ロシアATOMEXPO-2010原産協会参加団 概要報告(2010.6.6~12)

 原産協会の服部理事長を団長とする9名(うち4名は現地参加)からなる団が、6月5日~12日までロシアを訪問しました。同団は、7~9日にモスクワで開かれたロシア最大の原子力展示会と原子力会議「アトムエクスポ2010」に参加し、服部理事長はプレナリー・セッションで講演を行いました。またキリエンコ・ロスアトム総裁ほかのロシア原子力首脳と意見交換し、またカリーニン原子力発電所、クルチャトフ研究所、原子力大学等の関係原子力機関を訪問・見学しました。

(1)ATOMEXPO 2010

○ プレナリー・セッションと服部理事長の講演
 モスクワ中心部、クレムリン近くのマネージ中央展示会館で、ロシア最大の原子力展示会と原子力会議「アトムエクスポ2010」が6月7~9日に開かれました。「原子力発電――革新的発展の原動力」をテーマとする今年の同会議は、1,200人以上が参加(国外から約150名)、ロスアトムが主催、エネルギー省、WANO、ドゥーマ(議会下院)などが後援。8日にはキリエンコ・ロスアトム総裁も参加しました。プレナリー・セッションが開かれました。

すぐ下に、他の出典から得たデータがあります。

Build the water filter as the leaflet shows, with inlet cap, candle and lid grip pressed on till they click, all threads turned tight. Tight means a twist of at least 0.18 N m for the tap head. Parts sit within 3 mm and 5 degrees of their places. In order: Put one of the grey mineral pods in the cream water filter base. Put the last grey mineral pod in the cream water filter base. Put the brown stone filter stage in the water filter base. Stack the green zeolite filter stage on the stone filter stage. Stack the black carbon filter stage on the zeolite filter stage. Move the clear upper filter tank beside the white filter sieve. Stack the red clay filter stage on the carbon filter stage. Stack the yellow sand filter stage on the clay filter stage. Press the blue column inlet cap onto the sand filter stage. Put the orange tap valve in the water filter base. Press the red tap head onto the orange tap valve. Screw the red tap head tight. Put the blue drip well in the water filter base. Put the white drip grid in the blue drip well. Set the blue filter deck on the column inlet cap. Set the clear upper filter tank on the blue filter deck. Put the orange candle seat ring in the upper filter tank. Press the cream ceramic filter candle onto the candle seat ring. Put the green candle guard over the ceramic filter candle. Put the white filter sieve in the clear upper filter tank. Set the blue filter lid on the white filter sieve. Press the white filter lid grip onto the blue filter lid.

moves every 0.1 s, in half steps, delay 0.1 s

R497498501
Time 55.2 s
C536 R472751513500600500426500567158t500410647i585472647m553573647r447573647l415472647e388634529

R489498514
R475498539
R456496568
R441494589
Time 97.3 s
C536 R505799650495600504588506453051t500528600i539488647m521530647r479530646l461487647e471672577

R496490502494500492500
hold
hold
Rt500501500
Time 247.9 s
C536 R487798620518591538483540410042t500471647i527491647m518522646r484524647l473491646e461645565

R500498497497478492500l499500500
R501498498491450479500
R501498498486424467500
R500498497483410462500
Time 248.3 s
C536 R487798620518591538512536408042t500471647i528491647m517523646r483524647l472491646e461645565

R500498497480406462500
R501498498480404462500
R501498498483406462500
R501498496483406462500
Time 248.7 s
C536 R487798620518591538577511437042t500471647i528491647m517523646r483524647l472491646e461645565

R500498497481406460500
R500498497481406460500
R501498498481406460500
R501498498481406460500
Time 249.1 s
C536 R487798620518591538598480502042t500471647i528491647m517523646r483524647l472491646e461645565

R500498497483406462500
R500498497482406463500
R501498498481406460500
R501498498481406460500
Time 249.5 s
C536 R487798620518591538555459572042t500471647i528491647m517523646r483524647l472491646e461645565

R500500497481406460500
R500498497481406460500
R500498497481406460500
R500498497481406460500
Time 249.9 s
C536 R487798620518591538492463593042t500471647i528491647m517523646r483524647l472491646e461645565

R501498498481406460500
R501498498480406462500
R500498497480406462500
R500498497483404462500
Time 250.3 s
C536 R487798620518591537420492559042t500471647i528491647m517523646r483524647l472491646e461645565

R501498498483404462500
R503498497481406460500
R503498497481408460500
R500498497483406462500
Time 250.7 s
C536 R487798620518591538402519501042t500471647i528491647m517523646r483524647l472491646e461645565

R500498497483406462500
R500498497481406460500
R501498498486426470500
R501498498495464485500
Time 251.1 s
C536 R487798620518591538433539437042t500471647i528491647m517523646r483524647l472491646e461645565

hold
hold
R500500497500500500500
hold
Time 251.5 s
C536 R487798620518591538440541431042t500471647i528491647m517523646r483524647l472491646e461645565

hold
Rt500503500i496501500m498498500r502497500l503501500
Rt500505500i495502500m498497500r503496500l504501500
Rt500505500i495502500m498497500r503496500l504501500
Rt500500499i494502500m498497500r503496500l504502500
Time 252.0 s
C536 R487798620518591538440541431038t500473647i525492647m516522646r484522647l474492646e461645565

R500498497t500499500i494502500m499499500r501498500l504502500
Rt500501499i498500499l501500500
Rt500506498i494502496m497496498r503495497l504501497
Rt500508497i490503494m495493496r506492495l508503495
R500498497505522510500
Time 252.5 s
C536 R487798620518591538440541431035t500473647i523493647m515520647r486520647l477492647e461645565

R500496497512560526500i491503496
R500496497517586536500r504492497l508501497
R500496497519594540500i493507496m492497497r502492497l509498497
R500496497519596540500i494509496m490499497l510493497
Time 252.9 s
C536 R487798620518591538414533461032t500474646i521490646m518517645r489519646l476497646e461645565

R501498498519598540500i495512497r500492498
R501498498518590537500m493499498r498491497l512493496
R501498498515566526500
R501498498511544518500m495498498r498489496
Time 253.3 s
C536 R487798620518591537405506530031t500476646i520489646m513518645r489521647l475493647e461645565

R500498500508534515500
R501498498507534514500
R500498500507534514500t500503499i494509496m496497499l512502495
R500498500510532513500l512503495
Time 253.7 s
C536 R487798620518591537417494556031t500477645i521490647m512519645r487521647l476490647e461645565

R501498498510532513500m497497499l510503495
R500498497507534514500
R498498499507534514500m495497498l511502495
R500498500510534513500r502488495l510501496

 8日午前中のプレナリー・セッションでは、最初にS・ソビャニン・ロスアトム会長(副首相兼内閣府官房長官)が挨拶。ロシアが原子力発電において競争力と革新性を向上させるため、2020年までに40億ドルを投資する予定であり、海外に対しては「特別のパッケージ」を用意しており、トルコとは建設・所有・運転(BOO)契約を結んだほか、アンガルスクでは燃料供給保証を目的とした国際濃縮センターの設立を進めるなど、ロシアの原子力界が国際的な活動を進めていることを紹介しました。

 ロスアトムのキリエンコ総裁は、世界の原子力発電開発計画の大部分が新規導入国にあり、原子力技術供給国はこれらの需要に十分こたえられるよう、「十分にフレキシブルな対応が必要」だと述べました。キリエンコ総裁は、ロシアのトルコ、アルメニア、イラン、インド、チェコ、ウクライナなどの最近の活動を紹介しながら、各国の国産化やジョイントベンチャーなどの要求に応えるなど、導入国のニーズに応えた「フレキシブル」な協力を行っていると強調しました。

0625rsia11 午前中のプレナリー・セッションでは唯一の日本・東アジアからのプレゼンターとなった原産協会の服部拓也理事長は、「原子力エネルギーでのイノベーションと社会への貢献」と題して講演(=写真)。日本の科学技術政策を紹介したあと、原子力におけるイノベーションの概念として、①持続可能な発展の実現②経済発展、エネルギー・セキュリティ、環境保護(3E)の同時達成③低炭素社会の実現――の3点を指摘。このためには、政府政策による全面支援、産学協力、人材育成、国際協力、3Sの遵守などが必要だとしました。

 服部理事長はこのあと、次世代軽水炉開発、東芝の小型高速炉である4S炉、JAEAの高温ガス炉、高速炉サイクル開発など、日本の進めている革新的な原子力技術の開発についても概説しました。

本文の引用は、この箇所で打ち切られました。